Historical population
| Census | Pop. | Note | %± |
| 1830 | 1,454 |  | — |
| 1840 | 2,101 |  | 44.5% |
| 1850 | 3,184 |  | 51.5% |
| 1860 | 4,733 |  | 48.6% |
| 1870 | 2,185 |  | −53.8% |
| 1880 | 3,619 |  | 65.6% |
| 1890 | 2,044 |  | −43.5% |
| 1900 | 2,201 |  | 7.7% |
| 1910 | 2,034 |  | −7.6% |
| 1920 | 3,084 |  | 51.6% |
| 1930 | 5,421 |  | 75.8% |
| 1940 | 5,774 |  | 6.5% |
| 1950 | 9,164 |  | 58.7% |
| 1960 | 11,433 |  | 24.8% |
| 1970 | 11,976 |  | 4.7% |
| 1980 | 11,586 |  | −3.3% |
| 1990 | 11,571 |  | −0.1% |
| 2000 | 11,185 |  | −3.3% |
| 2010 | 10,940 |  | −2.2% |
| 2020 | 9,684 |  | −11.5% |
| 2021 (est.) | 9,515 | Decrease | −1.7% |
U.S. Decennial Census

==Communities and locations in Town of Southport==
- Bulkhead – A former community in the town.
- Mudlick Creek – A stream flowing out the western side of the town.
- Mount Zoar – A prominent hill in the northern part of the town.

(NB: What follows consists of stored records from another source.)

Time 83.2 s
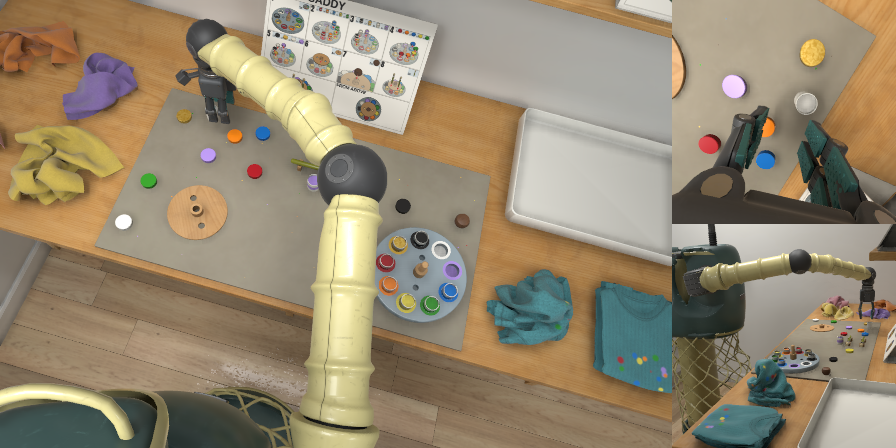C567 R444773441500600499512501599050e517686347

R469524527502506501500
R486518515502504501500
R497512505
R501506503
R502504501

- Pine City – A hamlet between Southport village and Webb Mills on NY-328. The name is from the large number of pine trees.
- Rosstown – A location south of Southport on County Road 26.
- Sagetown – A location near the western town line on County Road 36 and Mudlick Creek.
- Seeley Creek – (1) A stream that flows northward through the town to the Chemung River, (2) A hamlet south of Webb Mills on NY-328. The name is that of an early settler family.
- Southport – The hamlet of Southport is in the northeastern part of the town, located on NY-14, and is also a suburb of Elmira.
- Webb Mills – A hamlet in the south central part of the town and north of Seeley Creek on NY-328.